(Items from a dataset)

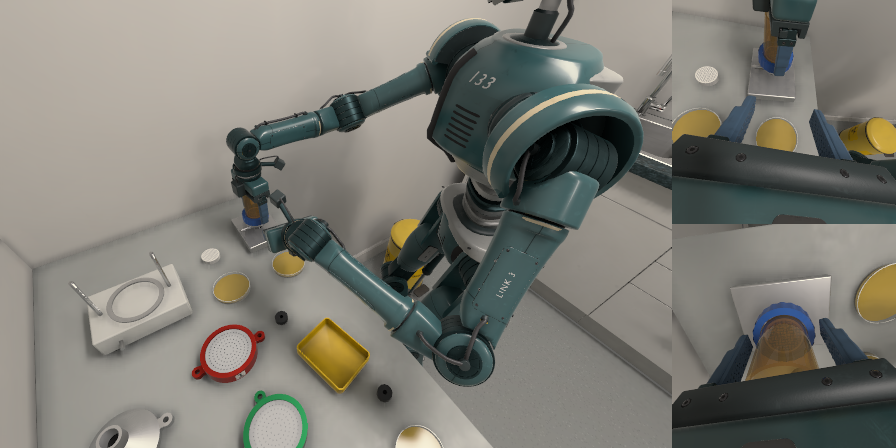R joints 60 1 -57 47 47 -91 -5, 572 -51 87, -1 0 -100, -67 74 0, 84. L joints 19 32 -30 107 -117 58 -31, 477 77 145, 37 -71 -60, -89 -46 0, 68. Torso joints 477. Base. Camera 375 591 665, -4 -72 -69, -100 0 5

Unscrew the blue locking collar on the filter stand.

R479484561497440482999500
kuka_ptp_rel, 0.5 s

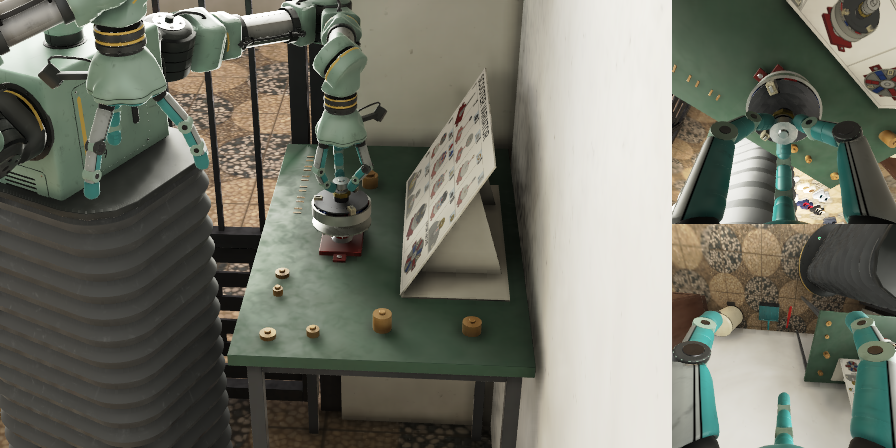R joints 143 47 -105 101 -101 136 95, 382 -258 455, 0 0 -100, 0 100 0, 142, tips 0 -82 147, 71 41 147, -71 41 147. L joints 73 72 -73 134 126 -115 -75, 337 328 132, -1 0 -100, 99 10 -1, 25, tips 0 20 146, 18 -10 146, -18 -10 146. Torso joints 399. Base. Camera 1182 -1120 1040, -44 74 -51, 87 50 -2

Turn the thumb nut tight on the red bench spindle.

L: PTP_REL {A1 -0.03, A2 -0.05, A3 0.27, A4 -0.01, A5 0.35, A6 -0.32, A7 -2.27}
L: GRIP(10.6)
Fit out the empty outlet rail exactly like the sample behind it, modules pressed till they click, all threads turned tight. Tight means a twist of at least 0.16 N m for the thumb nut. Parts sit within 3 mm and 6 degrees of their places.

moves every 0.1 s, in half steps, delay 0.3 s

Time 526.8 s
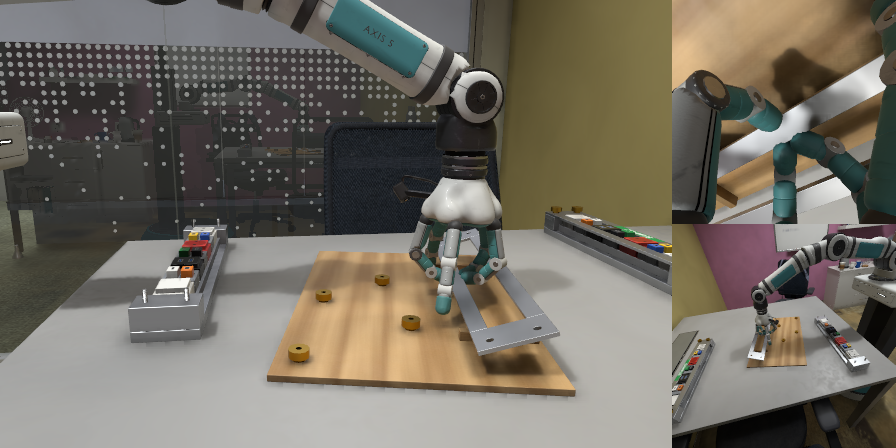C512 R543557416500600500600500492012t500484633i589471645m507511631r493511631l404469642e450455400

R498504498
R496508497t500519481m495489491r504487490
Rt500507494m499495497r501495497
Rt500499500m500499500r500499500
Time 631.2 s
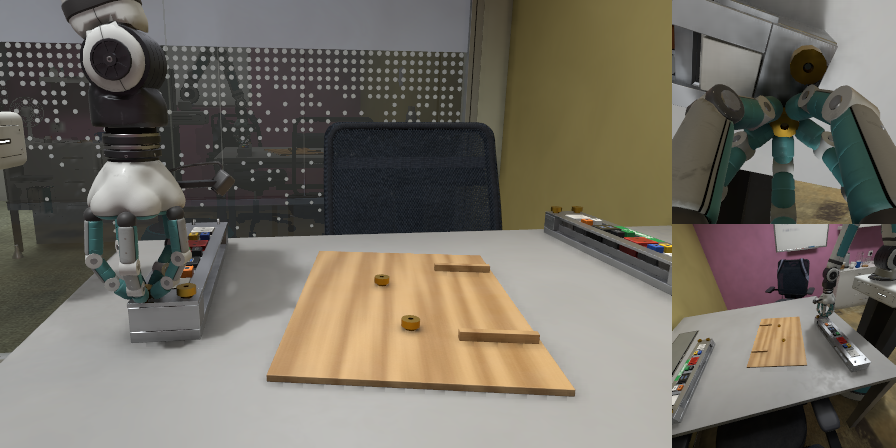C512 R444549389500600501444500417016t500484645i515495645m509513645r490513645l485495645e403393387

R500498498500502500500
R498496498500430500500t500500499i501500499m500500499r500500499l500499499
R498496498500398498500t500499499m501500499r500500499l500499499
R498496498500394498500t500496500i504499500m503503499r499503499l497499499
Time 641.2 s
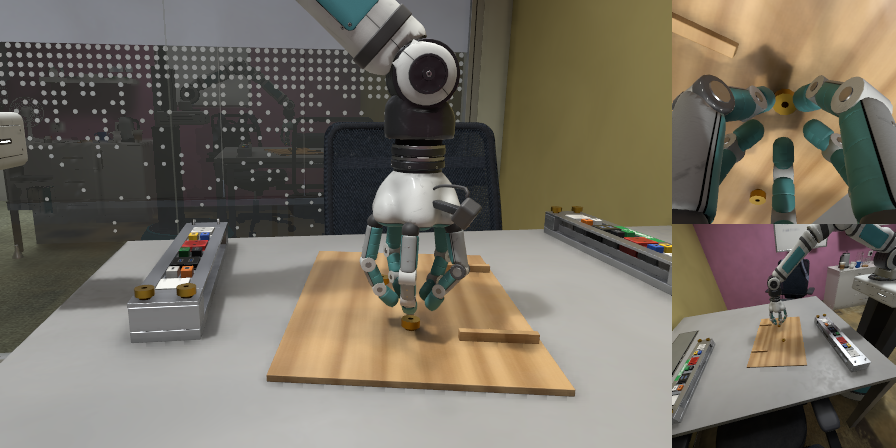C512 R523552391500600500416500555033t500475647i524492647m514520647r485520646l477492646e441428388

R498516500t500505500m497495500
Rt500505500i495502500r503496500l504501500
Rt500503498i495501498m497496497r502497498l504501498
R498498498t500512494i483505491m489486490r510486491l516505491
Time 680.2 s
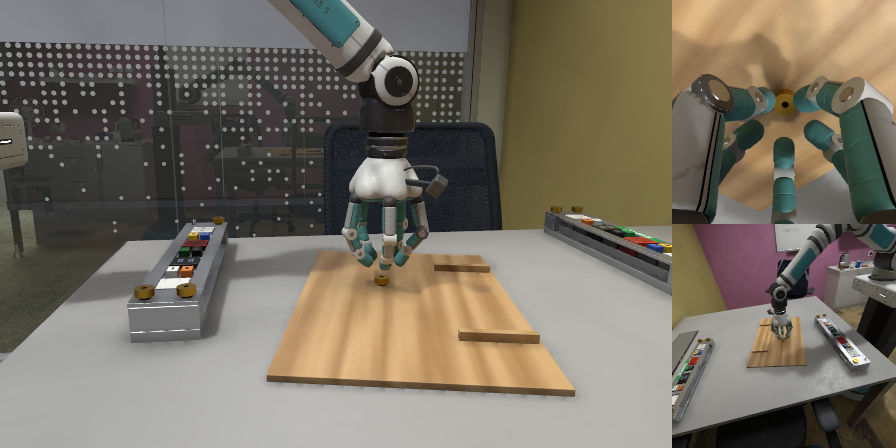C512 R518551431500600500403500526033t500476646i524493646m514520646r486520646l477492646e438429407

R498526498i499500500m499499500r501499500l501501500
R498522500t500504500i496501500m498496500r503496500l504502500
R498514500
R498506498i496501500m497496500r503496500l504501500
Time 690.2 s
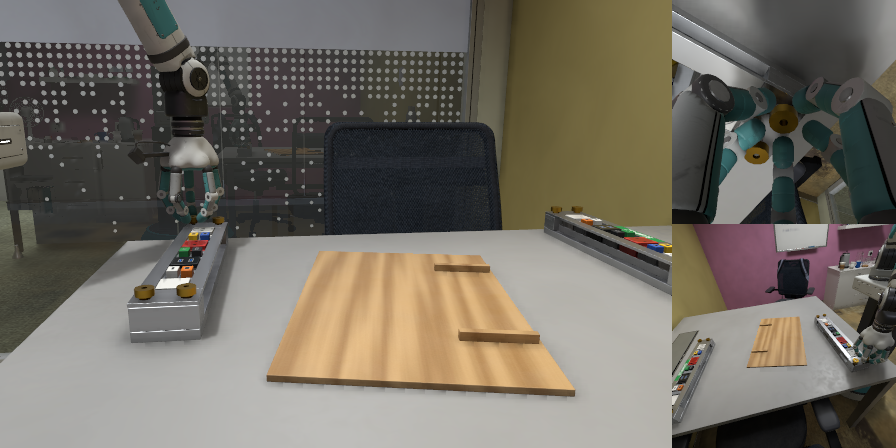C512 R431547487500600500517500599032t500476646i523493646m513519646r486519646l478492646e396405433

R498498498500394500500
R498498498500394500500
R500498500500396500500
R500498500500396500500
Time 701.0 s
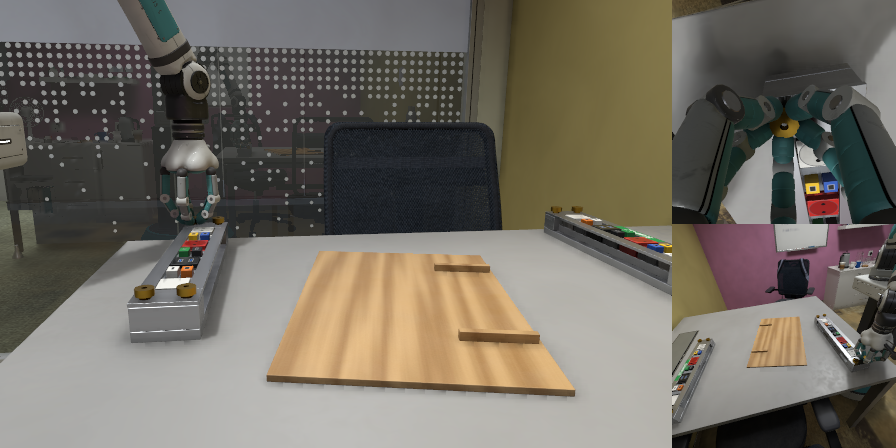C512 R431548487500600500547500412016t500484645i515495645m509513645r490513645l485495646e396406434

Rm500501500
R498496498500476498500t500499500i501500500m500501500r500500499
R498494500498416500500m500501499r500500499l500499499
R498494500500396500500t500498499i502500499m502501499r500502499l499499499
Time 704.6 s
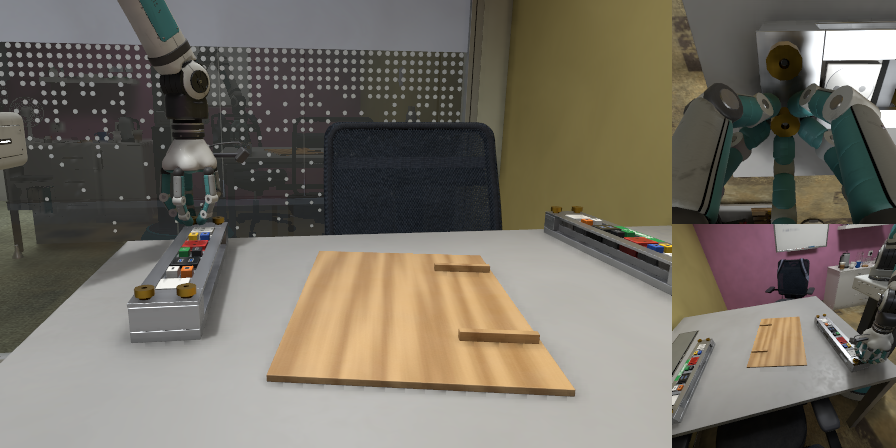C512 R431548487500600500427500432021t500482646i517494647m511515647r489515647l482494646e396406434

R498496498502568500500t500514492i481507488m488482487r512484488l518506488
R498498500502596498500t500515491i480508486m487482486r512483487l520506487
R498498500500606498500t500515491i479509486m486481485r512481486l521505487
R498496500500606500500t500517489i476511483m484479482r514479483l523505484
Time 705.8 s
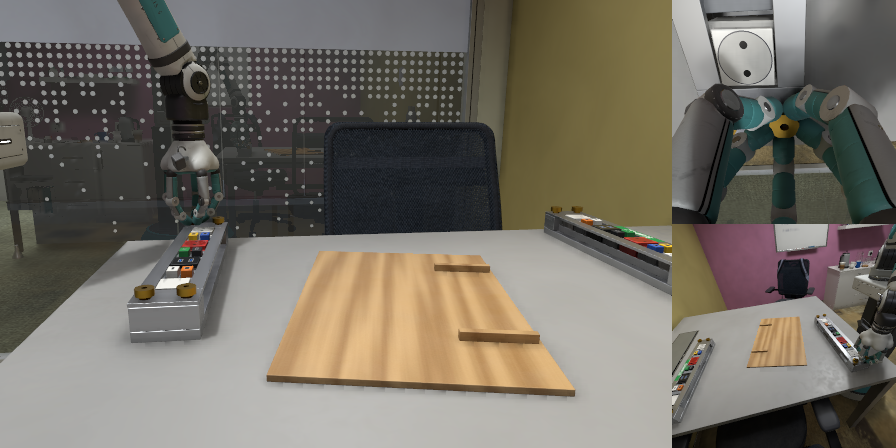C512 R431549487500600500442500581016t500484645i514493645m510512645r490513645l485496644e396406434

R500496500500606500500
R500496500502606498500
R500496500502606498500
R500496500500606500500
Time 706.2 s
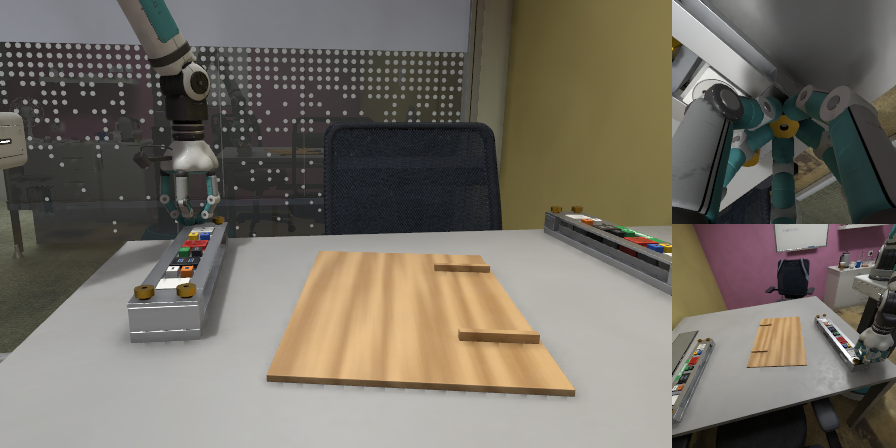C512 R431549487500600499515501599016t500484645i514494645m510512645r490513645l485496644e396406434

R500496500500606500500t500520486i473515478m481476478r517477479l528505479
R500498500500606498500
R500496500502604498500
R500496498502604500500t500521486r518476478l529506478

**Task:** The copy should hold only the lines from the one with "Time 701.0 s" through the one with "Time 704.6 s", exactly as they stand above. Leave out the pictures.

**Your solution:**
Time 701.0 s
C512 R431548487500600500547500412016t500484645i515495645m509513645r490513645l485495646e396406434

Rm500501500
R498496498500476498500t500499500i501500500m500501500r500500499
R498494500498416500500m500501499r500500499l500499499
R498494500500396500500t500498499i502500499m502501499r500502499l499499499
Time 704.6 s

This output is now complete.